In 2009, a Mukesh Ambani group entity took control of NDTV under the guise of a loan agreement. The plan was to find a buyer in “three to five years”. No buyer has been found so far and effectively, NDTV is controlled by the Ambanis
In July 2009, Vishvapradhan Commercial Pvt Ltd, a company associated with Reliance Industries Ltd (RIL) gave a loan of Rs350 crore without any interest to NDTV’s Prannoy Roy, his wife Radhika Roy and their private holding company RRPR Holding Pvt Ltd. This was a bailout-cum-takeover in the guise of a loan.
The sole purpose of the loan was to repay funding obtained by Roys obtained from a bank, which is barred by the market regulator. Under the agreement signed on 21 July 2009, the Roys were to issue a convertible warrant that equals to 99.9% of the “fully diluted equity share capital of the borrowers (the Roys and RRPR Holdings) at the time of conversion” and the Ambani group agreed to limit their aggregate shareholding to 26%.
Let us unravel for you this wonderfully structured “loan document” which effectively allowed Ambani to take over the company with a few key clauses.
1. Clause 6 of the agreement talks about the warrant; the details of what this mean are a part of Schedule 1, under terms of the warrant. This says “at the sole option of the lender (Ambanis)”, the warrant can be converted into the underlying equity shares “at any time during the tenure of the loan or thereafter without requiring any further act or deed on the part of the lender”. An agreement, which allows the lender to convert a warrant into share even after the tenure of the loan, can only be a sale.
2. The loan/sale had two conditions. First that the Roys would have to transfer 26% of their equity to RRPR Holdings through the sale of 1.63 crore equity shares. Secondly, that a company called NDTV Four Holdings Ltd, would invest $85 million in NDTV Studios Pvt Ltd and this would be brought into the parent company NDTV through a merger or some other means. The agreement does not go into details about what is this holding company and why the pre-condition of bring back $85 million to India, but we learn this is under investigation.

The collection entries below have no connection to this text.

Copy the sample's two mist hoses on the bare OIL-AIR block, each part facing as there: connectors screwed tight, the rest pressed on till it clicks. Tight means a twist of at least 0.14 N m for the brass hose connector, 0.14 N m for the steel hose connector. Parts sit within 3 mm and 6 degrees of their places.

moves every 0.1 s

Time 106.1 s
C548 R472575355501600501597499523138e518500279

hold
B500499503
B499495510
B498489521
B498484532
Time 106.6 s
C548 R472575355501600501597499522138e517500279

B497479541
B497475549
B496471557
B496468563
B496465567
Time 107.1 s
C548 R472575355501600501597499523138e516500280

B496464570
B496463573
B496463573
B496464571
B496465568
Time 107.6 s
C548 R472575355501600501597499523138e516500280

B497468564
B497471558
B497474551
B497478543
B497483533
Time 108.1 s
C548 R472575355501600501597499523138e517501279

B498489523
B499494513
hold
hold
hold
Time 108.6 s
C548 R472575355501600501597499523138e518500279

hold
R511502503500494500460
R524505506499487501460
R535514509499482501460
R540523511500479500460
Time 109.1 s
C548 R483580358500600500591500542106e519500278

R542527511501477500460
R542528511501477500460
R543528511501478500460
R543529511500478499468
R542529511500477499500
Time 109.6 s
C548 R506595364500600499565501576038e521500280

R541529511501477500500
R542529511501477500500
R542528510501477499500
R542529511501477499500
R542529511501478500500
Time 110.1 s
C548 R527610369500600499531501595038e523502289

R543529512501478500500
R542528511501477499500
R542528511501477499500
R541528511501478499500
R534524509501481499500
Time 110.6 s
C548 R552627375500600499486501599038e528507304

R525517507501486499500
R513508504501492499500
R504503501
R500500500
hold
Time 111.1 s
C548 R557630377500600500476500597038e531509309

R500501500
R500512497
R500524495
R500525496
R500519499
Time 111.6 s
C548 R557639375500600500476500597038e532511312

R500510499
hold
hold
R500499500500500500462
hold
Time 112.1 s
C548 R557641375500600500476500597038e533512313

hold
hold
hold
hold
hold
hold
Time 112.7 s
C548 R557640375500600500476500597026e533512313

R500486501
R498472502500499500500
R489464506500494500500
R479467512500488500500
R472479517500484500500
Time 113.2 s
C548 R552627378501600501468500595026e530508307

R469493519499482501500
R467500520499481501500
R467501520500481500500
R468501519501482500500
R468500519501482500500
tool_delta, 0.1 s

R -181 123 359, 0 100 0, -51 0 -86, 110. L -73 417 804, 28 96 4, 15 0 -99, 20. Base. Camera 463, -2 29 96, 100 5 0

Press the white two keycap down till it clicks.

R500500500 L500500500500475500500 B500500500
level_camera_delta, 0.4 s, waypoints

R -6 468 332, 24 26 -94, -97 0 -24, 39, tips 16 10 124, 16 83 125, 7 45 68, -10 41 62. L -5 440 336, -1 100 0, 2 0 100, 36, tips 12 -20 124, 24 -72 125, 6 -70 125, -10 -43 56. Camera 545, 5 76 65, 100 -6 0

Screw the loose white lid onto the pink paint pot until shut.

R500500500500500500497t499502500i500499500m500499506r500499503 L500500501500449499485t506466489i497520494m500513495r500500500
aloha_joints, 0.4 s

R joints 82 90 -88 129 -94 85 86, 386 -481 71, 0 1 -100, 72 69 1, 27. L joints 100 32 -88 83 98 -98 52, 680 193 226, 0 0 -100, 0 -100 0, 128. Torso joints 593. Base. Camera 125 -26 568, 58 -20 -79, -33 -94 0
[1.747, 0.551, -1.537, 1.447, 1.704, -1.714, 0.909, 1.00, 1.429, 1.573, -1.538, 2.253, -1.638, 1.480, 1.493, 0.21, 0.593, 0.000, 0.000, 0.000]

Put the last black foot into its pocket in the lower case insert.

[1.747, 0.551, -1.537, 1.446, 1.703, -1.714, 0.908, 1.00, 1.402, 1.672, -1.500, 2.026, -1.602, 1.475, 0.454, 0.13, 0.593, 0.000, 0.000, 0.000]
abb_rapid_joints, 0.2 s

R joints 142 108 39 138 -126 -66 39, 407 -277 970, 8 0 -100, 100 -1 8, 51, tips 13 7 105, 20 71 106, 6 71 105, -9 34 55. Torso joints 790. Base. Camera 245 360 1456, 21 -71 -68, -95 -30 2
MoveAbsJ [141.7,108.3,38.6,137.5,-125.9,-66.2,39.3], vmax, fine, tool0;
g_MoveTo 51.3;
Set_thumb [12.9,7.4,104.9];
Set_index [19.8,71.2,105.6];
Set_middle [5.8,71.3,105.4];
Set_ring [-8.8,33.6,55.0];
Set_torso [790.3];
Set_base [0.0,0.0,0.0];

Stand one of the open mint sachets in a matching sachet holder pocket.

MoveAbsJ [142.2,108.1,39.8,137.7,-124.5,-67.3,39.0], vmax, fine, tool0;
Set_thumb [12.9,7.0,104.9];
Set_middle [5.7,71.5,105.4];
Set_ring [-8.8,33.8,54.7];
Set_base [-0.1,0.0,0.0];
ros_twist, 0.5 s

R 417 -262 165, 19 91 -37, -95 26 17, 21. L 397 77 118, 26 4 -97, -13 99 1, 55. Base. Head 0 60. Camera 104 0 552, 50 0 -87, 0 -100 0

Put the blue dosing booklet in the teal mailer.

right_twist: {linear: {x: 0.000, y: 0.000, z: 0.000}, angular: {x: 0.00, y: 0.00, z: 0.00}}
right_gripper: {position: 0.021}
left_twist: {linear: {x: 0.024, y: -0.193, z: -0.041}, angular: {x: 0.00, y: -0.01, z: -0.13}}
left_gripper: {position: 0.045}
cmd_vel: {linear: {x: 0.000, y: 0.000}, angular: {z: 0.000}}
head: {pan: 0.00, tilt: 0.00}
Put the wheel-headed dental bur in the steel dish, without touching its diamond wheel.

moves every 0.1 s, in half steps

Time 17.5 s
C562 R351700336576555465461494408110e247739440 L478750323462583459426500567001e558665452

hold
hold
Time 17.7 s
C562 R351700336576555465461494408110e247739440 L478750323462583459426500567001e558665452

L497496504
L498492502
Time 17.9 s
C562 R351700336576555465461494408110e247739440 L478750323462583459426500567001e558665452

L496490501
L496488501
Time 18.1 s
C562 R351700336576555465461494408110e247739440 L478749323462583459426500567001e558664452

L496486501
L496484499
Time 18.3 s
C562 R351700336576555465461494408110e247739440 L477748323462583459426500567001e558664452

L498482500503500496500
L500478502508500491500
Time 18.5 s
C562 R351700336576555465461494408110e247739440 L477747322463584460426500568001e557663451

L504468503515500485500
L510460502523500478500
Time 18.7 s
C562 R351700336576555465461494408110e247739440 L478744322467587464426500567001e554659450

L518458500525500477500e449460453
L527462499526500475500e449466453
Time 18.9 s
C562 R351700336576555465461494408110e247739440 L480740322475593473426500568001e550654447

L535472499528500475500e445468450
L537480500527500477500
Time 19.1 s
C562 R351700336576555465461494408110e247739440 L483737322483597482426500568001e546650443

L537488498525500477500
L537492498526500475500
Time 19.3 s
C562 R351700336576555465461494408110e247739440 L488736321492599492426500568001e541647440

3. Another clue that this loan is actually a sale is in Clause 11. It says that the borrower RRPR Holdings will have only three directors; of these, the lender (read Ambani group) will nominate one. More importantly, there can be no quorum unless this nominee director is present at every board meeting. Of course, there is also an undertaking that the lender will not interfere with the editorial policies of NDTV, but we can surmise how effectively that would work.
4. Clause 19 is titled “Mutual Endeavour”. It says that over the next three to five years the Ambani group and RRPR would look for a “stable” and “reliable” buyer for RRPR who will “maintain the brand and the credibility of NDTV”. It is now over five years since the agreement was signed, which explains the rumours about the possible sale of this crucial holding that is key to the ownership of NDTV. But it also raises another question: were the Ambanis only bailing out NDTV for someone else? Ambani also owns Network 18 group and reportedly has stakes or has offered similar friendly bailout loans to several other media groups, making it among the largest media owners in India.
5. Now let us look at some more corroboration. The agreement on behalf of Vishvapradhan Commercial is signed by Mr KR Raja. A simple google search
shows that Mr Raja is the same person, whose private telephonic conversation with lobbyist Niira Radia led to Reliance Industries issuing a profuse apology in June 2011, to P Chidambaram, the then Home Minister. More about Vishvapradhan Commercial’s transactions and its connection with Reliance is available in this report in Newlaundry and e-magazine
. Mr Raja also figures in connection with RIL’s purchase of a stake in NewsX, which was subject of an investigation by the Serious Fraud Investigation Office (SFIO). This was reported by a media website called The Hoot
6. Everybody knows that a loan agreement is concerned about interest and not valuation. This one is different. Schedule 3 (2) and sub clauses b, c and d to the loan agreement deals with issues relating to NDTV and the NDTV Group that need “prior written consent” of the Ambani company. It documents the minimum valuation of the group at Rs1,346 crores; any corporate action below this requires the lender’s permission.
7. Other issues that require such consent pertain to the possible amalgamation, consolidation, merger of NDTV with any other entity, buyback of equity, reduction or alteration of its share capital or any action with regard to the share capital where by the promoters cease to be in sole control of NDTV and the NDTV group.
8. These clauses make it very clear that NDTV’s promoters can do almost nothing without the consent of the Ambanis. Curiously, none of this is known to the public or to the shareholders and stock exchanges.
While SEBI has recently imposed a fine of Rs2 crore on NDTV
for a disclosure lapse of I-T notice, the non-disclosure of what it has signed in this loan document appears far more serious.
The iron-clad agreement signed by RRPR and the Roys with Vishvapradhan Commercial in 2009 make it clear that the Ambanis have had complete control over this group. But it is still not clear whether the group is the ultimate beneficial owner.
An email sent to NDTV has elicited no response. This story will be updated if and when we hear from the group.